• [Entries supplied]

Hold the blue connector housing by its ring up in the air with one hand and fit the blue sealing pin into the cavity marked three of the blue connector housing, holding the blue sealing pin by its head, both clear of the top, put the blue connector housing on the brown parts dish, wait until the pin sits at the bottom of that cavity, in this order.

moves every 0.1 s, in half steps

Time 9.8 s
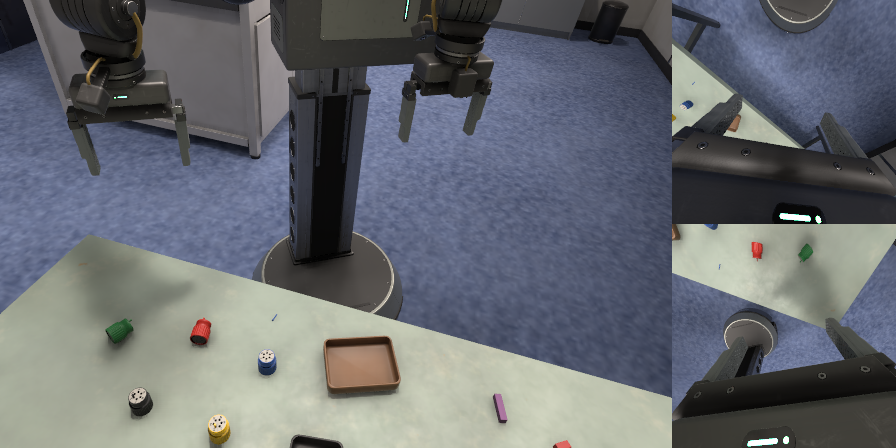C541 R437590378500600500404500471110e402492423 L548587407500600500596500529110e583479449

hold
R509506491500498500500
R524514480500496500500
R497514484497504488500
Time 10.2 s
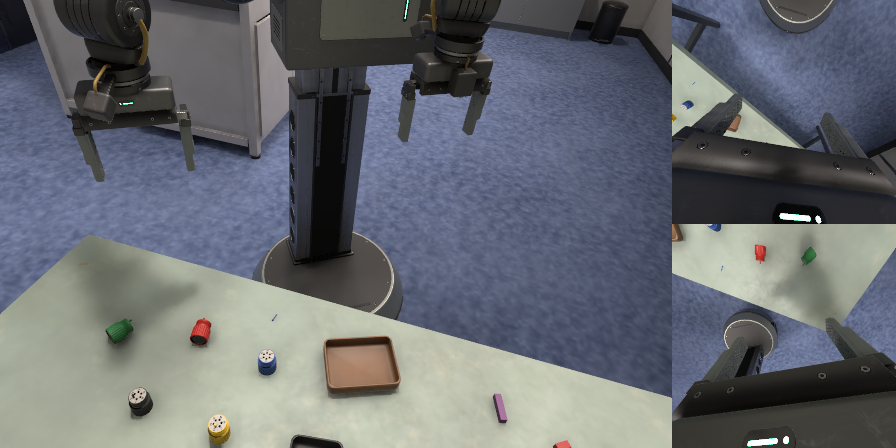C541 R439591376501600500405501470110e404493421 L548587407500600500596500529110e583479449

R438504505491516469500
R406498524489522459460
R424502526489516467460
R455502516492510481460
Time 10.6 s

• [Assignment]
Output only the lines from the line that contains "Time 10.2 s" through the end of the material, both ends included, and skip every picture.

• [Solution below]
Time 10.2 s
C541 R439591376501600500405501470110e404493421 L548587407500600500596500529110e583479449

R438504505491516469500
R406498524489522459460
R424502526489516467460
R455502516492510481460
Time 10.6 s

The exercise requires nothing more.